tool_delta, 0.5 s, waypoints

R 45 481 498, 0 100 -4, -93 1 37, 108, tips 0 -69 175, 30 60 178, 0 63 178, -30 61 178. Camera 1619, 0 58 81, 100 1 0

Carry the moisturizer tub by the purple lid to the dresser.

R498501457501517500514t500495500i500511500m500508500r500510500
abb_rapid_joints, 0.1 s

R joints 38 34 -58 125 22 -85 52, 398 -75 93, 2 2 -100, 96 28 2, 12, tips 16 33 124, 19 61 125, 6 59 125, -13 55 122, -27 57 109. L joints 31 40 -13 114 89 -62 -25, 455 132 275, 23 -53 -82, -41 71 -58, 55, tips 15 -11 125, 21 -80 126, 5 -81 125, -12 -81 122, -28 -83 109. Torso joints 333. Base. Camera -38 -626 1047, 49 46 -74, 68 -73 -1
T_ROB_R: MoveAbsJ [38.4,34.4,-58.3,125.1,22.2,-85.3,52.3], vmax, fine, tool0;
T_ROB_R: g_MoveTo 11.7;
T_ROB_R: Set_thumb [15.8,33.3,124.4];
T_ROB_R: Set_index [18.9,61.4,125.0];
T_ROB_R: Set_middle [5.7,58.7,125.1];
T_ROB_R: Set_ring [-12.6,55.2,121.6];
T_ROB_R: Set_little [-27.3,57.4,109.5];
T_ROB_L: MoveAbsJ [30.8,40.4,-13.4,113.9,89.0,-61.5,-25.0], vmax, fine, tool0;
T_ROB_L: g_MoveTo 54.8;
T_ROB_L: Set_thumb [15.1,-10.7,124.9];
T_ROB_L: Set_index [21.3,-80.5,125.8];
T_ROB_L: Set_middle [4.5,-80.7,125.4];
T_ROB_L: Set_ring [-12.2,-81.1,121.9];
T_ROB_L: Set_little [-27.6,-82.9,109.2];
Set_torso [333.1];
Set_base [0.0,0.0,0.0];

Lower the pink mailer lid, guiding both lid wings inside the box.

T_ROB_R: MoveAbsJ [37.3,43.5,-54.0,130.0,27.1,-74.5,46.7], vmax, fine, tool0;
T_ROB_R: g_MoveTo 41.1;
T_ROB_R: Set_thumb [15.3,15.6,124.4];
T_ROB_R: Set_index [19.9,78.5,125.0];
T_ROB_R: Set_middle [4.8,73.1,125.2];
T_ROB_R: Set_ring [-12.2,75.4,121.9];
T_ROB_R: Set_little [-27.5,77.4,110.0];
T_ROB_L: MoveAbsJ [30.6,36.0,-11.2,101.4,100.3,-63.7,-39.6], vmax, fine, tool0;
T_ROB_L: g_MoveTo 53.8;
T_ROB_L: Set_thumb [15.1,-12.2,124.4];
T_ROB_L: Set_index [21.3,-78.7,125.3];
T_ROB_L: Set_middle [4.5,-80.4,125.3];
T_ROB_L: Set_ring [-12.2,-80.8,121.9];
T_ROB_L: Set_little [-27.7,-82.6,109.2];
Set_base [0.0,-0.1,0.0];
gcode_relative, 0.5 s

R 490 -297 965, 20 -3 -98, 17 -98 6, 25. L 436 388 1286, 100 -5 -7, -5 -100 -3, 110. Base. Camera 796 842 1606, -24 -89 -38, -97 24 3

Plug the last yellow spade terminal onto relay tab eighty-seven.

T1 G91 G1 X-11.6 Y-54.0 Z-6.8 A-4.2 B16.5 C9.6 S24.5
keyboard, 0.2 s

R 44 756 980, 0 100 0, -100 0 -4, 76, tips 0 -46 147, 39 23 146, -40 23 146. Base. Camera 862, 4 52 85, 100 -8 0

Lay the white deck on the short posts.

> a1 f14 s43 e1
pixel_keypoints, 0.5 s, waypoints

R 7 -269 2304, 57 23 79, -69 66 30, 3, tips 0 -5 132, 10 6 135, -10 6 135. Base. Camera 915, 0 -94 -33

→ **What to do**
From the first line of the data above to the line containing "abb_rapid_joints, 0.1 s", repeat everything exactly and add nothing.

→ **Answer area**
tool_delta, 0.5 s, waypoints

R 45 481 498, 0 100 -4, -93 1 37, 108, tips 0 -69 175, 30 60 178, 0 63 178, -30 61 178. Camera 1619, 0 58 81, 100 1 0

Carry the moisturizer tub by the purple lid to the dresser.

R498501457501517500514t500495500i500511500m500508500r500510500
abb_rapid_joints, 0.1 s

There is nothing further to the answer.